Problem 20. Summing digits

It's easy if you know the num2str and str2num functions

The code is wrong. Cause the while doest have a stopping condition.

This is cheating, you didn't even solve the problem, you just passed parameters to the test suite

'128' - '0' >>>> 1 2 8
Helped
% Split the elements up and convert from string to number.

'*'-'0' is very smart, thank you!

our program didn't get approved until we forced b to be an integer with the int8 function

good job

function b = sumDigits(n)
%SUMDIGITS Given n, find the sum of the digits that make up 2^n
in=num2str(2^n);
b=sum(str2num(in(:)));
end

This solution does not cover whole range of n.

This codes gives expected result verified in matlab, dont know why it is considered as incorrect answer

Clunky, but I'm happy ^_^

Interesting problem. I guess it´s rarely applied.

great! learning the existence of arrayfun

in qs the passing variable is 'n' and in solution it is 'a'

I can't for the life of me figure out how to get this to work for any number n.
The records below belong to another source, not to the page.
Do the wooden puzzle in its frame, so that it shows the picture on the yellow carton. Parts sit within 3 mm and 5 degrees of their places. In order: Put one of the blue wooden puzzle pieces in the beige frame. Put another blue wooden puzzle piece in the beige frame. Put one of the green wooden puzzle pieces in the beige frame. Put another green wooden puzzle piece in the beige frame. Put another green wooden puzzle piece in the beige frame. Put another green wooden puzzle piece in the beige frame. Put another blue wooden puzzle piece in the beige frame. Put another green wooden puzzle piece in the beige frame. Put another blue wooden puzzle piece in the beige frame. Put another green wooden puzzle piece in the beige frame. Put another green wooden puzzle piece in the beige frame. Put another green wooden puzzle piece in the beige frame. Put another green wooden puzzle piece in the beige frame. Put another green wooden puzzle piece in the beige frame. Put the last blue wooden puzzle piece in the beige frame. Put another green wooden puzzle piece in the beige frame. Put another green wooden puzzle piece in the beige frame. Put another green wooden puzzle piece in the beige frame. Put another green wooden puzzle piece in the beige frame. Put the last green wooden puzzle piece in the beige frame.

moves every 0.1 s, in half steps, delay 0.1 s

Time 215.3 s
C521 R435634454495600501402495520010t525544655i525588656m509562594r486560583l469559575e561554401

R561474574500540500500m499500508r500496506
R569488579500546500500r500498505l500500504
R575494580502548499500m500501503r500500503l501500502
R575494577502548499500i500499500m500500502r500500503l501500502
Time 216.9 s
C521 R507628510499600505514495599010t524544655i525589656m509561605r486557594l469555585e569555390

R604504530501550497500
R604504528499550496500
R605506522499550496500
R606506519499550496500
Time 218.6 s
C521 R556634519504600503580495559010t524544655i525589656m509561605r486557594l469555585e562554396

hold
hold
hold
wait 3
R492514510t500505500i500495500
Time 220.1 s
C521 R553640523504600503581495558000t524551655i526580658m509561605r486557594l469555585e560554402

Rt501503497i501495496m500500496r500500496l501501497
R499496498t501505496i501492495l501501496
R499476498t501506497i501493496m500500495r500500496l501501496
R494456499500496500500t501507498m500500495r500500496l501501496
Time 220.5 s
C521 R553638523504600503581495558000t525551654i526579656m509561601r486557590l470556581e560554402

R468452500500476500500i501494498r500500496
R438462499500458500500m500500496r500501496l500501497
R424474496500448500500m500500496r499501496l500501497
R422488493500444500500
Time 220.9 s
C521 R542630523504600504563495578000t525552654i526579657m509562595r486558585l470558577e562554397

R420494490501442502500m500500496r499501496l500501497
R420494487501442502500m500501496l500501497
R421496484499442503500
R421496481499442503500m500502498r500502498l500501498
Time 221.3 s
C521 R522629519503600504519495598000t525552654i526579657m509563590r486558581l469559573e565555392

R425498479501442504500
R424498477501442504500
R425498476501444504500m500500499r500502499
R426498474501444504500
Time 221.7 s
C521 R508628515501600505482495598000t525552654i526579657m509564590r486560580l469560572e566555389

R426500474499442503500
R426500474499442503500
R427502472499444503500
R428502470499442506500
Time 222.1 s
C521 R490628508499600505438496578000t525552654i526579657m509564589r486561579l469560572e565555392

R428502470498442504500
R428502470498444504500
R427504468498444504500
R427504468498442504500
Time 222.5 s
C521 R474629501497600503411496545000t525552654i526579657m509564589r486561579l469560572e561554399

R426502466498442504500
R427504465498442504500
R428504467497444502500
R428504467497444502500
Any tips?

One way would be to use mod(x,10) to get the ones digit, add that to the sum, then use x=floor(x/10) to lop it off, and iterate until x becomes zero.

Brilliant, thank you! That is most likely the method that I would have ended up using if had I thought of one as well.

This solution takes advantage of the fact that the ASCII character set is nicely ordered.

Extremely clever! Why didn't I think of that!?

Great: to transpose a char row into a char column makes the work...

How does this work?

This is precomputation, lookup table. Quite common method, when input variable is from small set(and computation long and hard). Now I think it is cheating in this competition, sorry:]

Nice but this solution doesn't work with a sum>47

so switching between mod and sum should be fine right ?

please explain why the digits get separated when (num2str(2^n)-'0') is performed

num2str converts the integer number into a string representation of that number: 1234 becomes '1234', which is the same as ['1','2','3','4']. Now you've got one array entry per digit. Subtract '0' from there, then the char array will become a double array with value 0 where the char was '0', etc.

I'm not getting why my solution fails for a =16
b=sum(str2num(num2str(2^a)')) is 25 for a =16 and yet it fails

Buggy

this only works (obviously) if the digits of n add up to less than 9, which is great for the current test case but doesn't hold up later.

this should't work because you're supposed to sum the digits of 2^n

Clearly a bug in the test. This solution didn't pass the last two tests.